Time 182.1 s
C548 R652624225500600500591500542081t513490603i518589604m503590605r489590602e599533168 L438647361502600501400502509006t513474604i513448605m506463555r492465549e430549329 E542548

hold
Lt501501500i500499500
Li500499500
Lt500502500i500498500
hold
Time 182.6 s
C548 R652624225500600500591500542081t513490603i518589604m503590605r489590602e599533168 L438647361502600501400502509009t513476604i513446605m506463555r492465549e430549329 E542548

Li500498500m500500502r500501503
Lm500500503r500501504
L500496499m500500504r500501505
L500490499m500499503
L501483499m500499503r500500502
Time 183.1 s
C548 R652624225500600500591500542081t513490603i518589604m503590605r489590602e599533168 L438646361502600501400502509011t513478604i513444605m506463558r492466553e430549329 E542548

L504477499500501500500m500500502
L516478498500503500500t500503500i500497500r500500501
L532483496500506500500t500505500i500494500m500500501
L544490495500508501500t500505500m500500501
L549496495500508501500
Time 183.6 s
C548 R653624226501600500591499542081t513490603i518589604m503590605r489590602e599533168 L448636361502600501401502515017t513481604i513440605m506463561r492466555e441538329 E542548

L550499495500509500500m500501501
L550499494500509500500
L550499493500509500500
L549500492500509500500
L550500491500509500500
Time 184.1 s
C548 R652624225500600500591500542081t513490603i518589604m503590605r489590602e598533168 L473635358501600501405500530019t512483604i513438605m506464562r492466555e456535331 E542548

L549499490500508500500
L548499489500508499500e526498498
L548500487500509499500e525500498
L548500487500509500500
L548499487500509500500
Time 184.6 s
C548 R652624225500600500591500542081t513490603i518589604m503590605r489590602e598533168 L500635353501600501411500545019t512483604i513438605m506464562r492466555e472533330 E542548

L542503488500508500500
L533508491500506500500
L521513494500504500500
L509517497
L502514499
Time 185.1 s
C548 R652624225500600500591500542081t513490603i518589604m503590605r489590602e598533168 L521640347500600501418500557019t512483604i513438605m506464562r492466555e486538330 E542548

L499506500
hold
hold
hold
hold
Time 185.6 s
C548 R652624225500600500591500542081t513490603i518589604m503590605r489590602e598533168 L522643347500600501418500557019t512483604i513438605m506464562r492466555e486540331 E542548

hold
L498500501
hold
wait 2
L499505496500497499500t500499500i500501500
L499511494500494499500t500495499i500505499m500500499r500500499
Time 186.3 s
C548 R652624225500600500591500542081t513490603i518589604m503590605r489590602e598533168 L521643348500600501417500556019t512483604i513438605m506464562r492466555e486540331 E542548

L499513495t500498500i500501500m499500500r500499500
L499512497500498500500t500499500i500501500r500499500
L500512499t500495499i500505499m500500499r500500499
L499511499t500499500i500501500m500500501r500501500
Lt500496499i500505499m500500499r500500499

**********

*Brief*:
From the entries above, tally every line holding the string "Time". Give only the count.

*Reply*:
9